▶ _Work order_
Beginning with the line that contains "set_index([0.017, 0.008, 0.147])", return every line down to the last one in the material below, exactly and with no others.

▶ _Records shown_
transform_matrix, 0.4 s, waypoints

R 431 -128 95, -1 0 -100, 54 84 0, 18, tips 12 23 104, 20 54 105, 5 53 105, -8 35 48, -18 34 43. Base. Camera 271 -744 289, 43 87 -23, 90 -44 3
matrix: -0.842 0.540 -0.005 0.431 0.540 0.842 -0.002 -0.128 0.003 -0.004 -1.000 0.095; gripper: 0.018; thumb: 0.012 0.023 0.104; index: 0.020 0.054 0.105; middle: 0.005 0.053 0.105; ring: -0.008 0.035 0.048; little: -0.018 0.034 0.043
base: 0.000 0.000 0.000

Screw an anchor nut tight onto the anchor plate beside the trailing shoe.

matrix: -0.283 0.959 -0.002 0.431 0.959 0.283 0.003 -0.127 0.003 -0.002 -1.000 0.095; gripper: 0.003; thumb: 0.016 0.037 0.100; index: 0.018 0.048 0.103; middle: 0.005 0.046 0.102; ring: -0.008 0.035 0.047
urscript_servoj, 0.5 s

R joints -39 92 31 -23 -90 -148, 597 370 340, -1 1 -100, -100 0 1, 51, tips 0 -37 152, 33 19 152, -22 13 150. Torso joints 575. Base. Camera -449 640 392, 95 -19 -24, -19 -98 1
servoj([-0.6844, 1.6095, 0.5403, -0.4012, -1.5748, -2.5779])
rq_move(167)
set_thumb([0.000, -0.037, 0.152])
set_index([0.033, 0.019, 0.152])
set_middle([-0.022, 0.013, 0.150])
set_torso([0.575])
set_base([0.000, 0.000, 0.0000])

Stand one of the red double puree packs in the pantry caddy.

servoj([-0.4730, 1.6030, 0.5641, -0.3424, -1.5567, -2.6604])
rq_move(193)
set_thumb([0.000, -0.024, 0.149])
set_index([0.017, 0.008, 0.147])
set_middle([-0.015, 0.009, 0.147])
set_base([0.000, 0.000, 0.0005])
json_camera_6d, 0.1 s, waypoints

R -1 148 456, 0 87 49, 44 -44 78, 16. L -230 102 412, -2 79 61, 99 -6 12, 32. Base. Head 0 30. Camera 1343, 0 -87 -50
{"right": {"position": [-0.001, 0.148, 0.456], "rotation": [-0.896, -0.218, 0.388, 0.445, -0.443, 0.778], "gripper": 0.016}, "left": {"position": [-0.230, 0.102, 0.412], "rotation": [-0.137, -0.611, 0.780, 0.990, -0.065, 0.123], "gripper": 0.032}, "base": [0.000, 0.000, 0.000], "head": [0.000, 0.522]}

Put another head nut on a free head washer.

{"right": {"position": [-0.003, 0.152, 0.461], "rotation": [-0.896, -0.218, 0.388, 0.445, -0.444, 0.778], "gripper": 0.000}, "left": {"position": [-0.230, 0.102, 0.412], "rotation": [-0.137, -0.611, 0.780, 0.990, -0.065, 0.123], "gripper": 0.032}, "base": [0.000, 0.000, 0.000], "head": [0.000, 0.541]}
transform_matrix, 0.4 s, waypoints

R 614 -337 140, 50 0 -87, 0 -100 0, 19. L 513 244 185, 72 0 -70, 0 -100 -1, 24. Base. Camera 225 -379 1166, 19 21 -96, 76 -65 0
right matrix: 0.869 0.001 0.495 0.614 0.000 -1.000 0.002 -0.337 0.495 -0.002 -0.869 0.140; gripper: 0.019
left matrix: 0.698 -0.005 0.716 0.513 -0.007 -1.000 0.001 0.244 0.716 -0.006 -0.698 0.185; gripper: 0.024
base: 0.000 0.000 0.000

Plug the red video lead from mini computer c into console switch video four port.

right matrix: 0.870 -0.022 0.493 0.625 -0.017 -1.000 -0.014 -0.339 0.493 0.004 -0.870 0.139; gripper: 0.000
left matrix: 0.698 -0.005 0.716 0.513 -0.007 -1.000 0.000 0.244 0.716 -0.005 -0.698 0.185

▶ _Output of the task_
set_index([0.017, 0.008, 0.147])
set_middle([-0.015, 0.009, 0.147])
set_base([0.000, 0.000, 0.0005])
json_camera_6d, 0.1 s, waypoints

R -1 148 456, 0 87 49, 44 -44 78, 16. L -230 102 412, -2 79 61, 99 -6 12, 32. Base. Head 0 30. Camera 1343, 0 -87 -50
{"right": {"position": [-0.001, 0.148, 0.456], "rotation": [-0.896, -0.218, 0.388, 0.445, -0.443, 0.778], "gripper": 0.016}, "left": {"position": [-0.230, 0.102, 0.412], "rotation": [-0.137, -0.611, 0.780, 0.990, -0.065, 0.123], "gripper": 0.032}, "base": [0.000, 0.000, 0.000], "head": [0.000, 0.522]}

Put another head nut on a free head washer.

{"right": {"position": [-0.003, 0.152, 0.461], "rotation": [-0.896, -0.218, 0.388, 0.445, -0.444, 0.778], "gripper": 0.000}, "left": {"position": [-0.230, 0.102, 0.412], "rotation": [-0.137, -0.611, 0.780, 0.990, -0.065, 0.123], "gripper": 0.032}, "base": [0.000, 0.000, 0.000], "head": [0.000, 0.541]}
transform_matrix, 0.4 s, waypoints

R 614 -337 140, 50 0 -87, 0 -100 0, 19. L 513 244 185, 72 0 -70, 0 -100 -1, 24. Base. Camera 225 -379 1166, 19 21 -96, 76 -65 0
right matrix: 0.869 0.001 0.495 0.614 0.000 -1.000 0.002 -0.337 0.495 -0.002 -0.869 0.140; gripper: 0.019
left matrix: 0.698 -0.005 0.716 0.513 -0.007 -1.000 0.001 0.244 0.716 -0.006 -0.698 0.185; gripper: 0.024
base: 0.000 0.000 0.000

Plug the red video lead from mini computer c into console switch video four port.

right matrix: 0.870 -0.022 0.493 0.625 -0.017 -1.000 -0.014 -0.339 0.493 0.004 -0.870 0.139; gripper: 0.000
left matrix: 0.698 -0.005 0.716 0.513 -0.007 -1.000 0.000 0.244 0.716 -0.005 -0.698 0.185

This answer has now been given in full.